In certain instances, a firm may not scale too soon, but it may pivot too soon, putting profits ahead of creating a competitive product. These actions are especially harmful if reducing R&D costs does not result in improved cash flow because the startup will not be compensated for the higher risk of being overtaken by rivals. Although this tactic might reduce the rate of burn, it eventually raises the chance of failure.
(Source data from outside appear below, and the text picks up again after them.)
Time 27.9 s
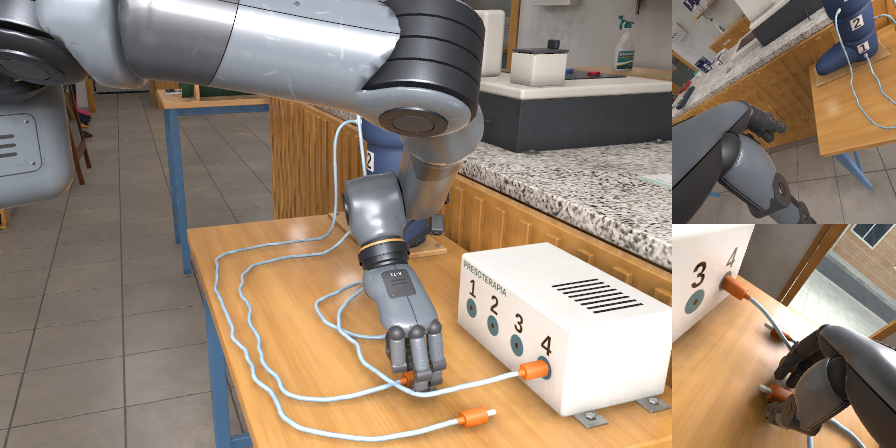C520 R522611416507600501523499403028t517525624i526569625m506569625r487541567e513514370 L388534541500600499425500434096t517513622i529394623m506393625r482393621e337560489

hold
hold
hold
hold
Empowering startups to create lasting value!
The foundation of any strategy to reduce cash burn rates is sound financial planning, which includes precise financial forecasts and cautious cash flow management. When founders can quickly distinguish between important and non-essential projects and have a keen sense of when to launch new projects and make strategic changes, burn rate reduction tactics are significantly more successful.